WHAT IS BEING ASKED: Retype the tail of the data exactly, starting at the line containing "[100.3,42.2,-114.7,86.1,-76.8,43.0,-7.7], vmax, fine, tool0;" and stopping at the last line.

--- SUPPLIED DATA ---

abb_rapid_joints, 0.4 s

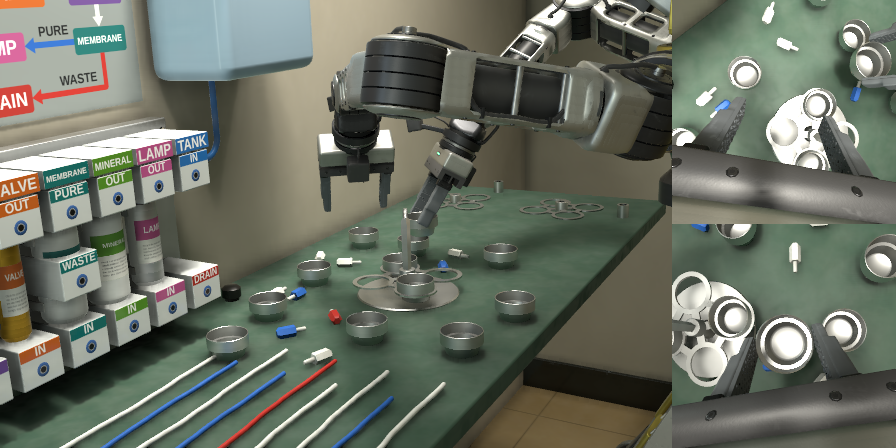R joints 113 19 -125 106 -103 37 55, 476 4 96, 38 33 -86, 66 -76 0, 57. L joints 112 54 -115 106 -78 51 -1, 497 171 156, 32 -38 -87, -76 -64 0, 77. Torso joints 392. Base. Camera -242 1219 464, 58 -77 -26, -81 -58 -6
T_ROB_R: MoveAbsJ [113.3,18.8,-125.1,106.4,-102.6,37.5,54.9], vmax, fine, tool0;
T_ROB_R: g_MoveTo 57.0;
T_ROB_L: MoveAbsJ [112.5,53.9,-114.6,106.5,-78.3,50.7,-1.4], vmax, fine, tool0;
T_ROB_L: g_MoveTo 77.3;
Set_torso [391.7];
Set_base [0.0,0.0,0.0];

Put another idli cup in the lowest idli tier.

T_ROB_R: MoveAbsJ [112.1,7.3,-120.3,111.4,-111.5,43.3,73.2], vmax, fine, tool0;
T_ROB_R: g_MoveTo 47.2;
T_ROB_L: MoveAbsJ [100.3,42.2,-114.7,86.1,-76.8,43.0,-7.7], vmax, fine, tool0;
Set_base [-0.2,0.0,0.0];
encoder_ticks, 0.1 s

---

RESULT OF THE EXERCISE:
T_ROB_L: MoveAbsJ [100.3,42.2,-114.7,86.1,-76.8,43.0,-7.7], vmax, fine, tool0;
Set_base [-0.2,0.0,0.0];
encoder_ticks, 0.1 s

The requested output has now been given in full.